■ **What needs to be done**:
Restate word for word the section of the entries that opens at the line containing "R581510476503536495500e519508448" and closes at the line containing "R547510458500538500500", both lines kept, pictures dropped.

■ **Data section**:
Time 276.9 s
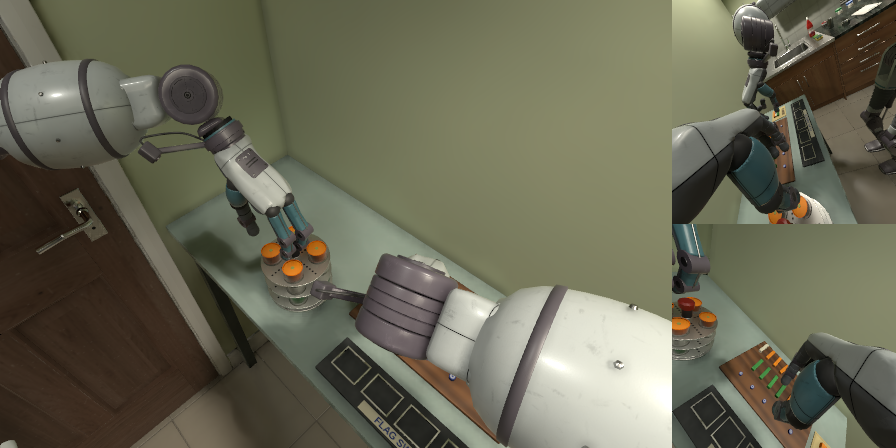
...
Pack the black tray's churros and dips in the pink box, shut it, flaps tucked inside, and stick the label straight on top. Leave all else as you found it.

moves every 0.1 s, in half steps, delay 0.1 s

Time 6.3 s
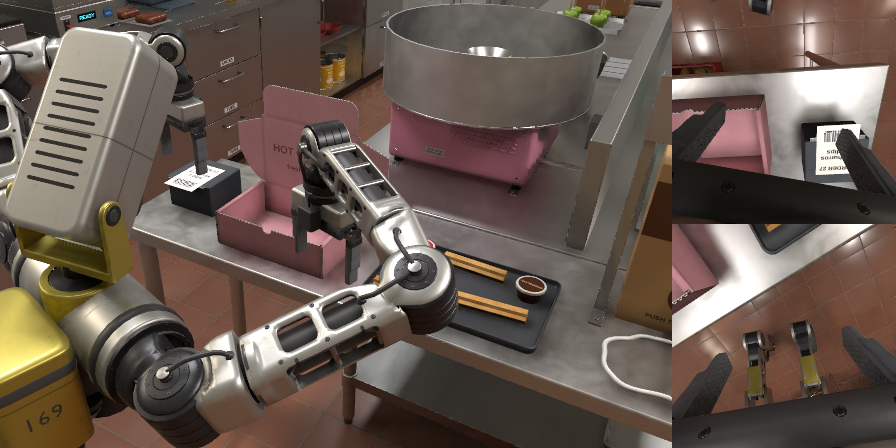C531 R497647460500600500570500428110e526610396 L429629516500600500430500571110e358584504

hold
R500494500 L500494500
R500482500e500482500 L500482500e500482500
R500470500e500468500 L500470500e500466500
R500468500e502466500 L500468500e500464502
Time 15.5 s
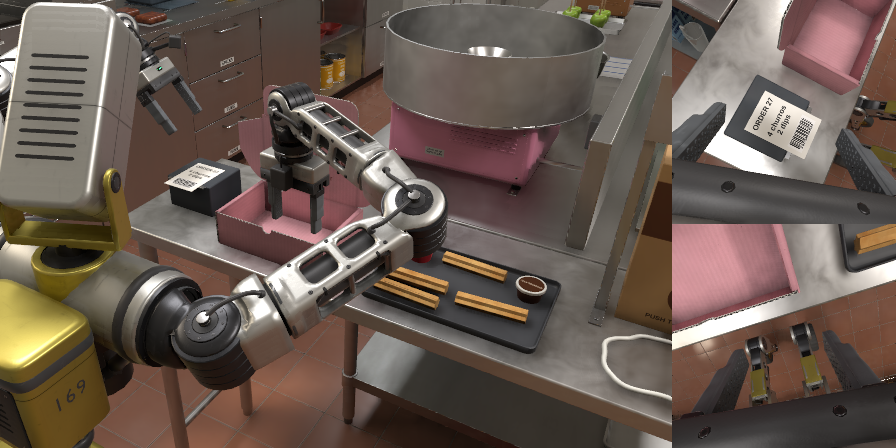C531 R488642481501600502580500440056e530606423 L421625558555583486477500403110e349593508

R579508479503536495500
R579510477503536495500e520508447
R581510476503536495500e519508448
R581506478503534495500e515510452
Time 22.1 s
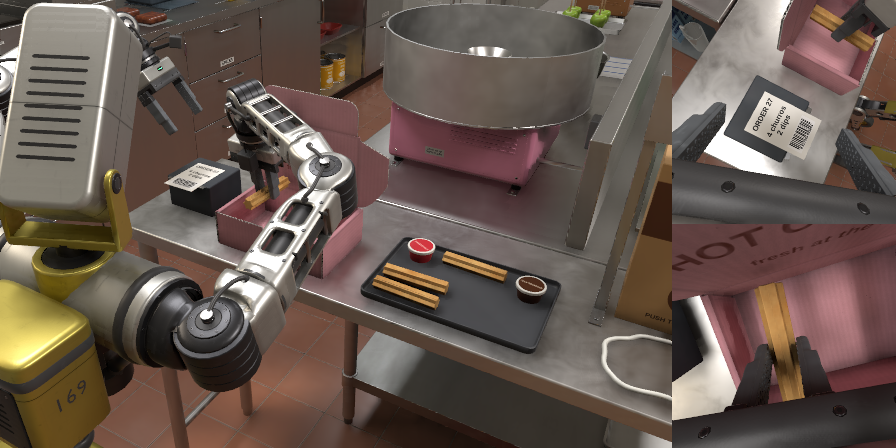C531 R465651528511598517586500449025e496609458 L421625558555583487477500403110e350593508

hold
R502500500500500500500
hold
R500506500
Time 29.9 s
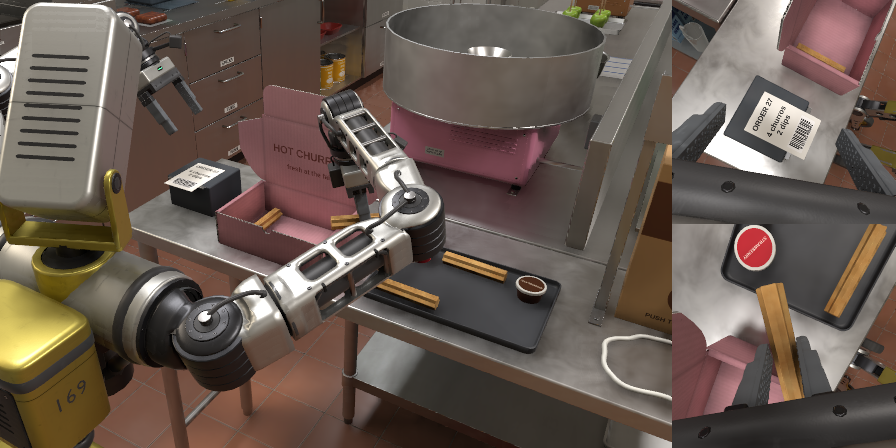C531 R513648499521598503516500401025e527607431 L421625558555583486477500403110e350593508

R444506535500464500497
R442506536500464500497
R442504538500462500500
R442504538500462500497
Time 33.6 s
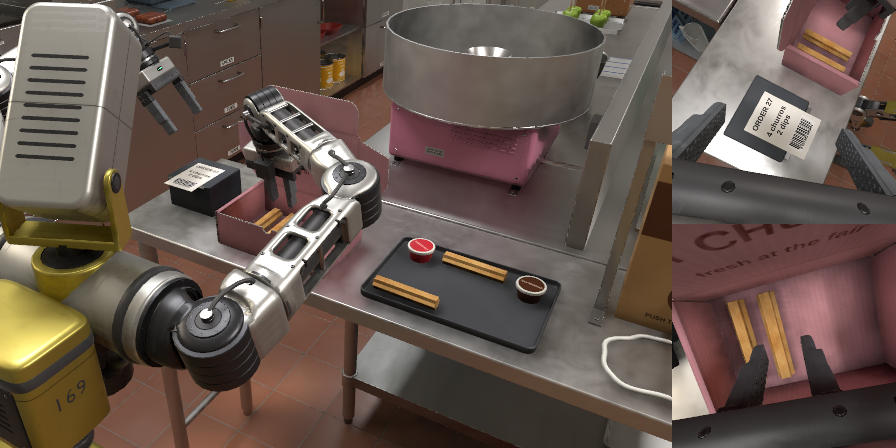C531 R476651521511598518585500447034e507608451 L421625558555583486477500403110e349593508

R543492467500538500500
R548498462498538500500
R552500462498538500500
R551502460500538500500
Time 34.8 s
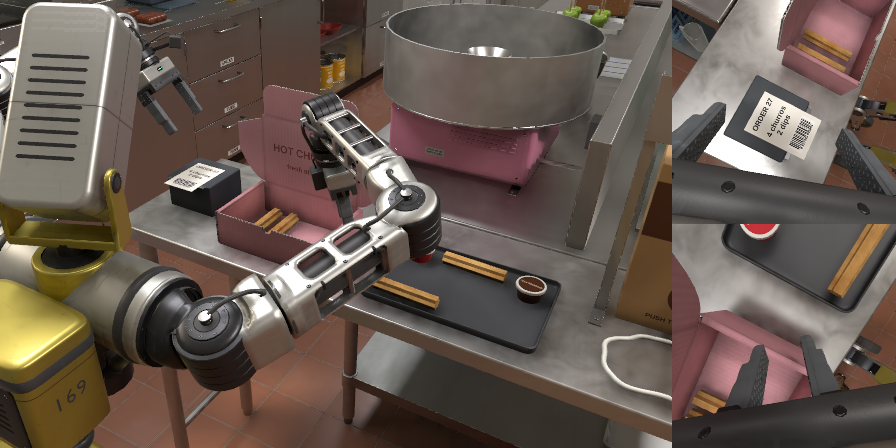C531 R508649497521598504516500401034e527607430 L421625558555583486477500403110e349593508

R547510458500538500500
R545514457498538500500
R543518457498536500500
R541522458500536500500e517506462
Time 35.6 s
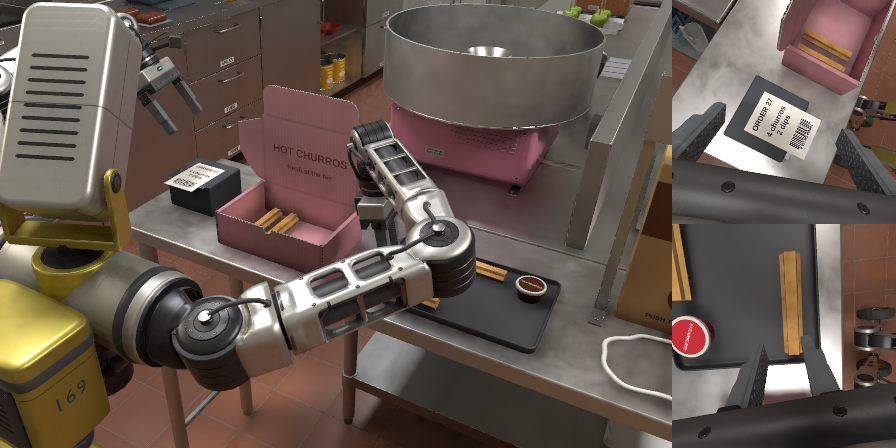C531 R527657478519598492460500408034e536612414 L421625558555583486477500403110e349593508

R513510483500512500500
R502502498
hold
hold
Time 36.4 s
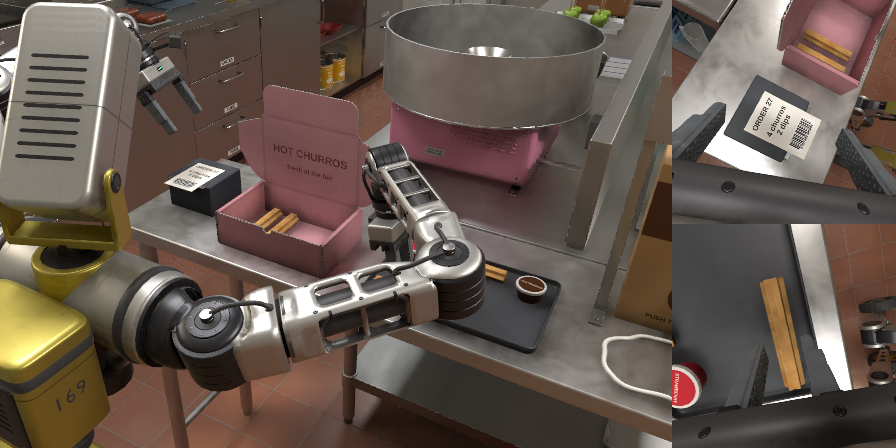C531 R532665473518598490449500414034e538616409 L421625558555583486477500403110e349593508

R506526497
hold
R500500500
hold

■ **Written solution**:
R581510476503536495500e519508448
R581506478503534495500e515510452
Time 22.1 s
C531 R465651528511598517586500449025e496609458 L421625558555583487477500403110e350593508

hold
R502500500500500500500
hold
R500506500
Time 29.9 s
C531 R513648499521598503516500401025e527607431 L421625558555583486477500403110e350593508

R444506535500464500497
R442506536500464500497
R442504538500462500500
R442504538500462500497
Time 33.6 s
C531 R476651521511598518585500447034e507608451 L421625558555583486477500403110e349593508

R543492467500538500500
R548498462498538500500
R552500462498538500500
R551502460500538500500
Time 34.8 s
C531 R508649497521598504516500401034e527607430 L421625558555583486477500403110e349593508

R547510458500538500500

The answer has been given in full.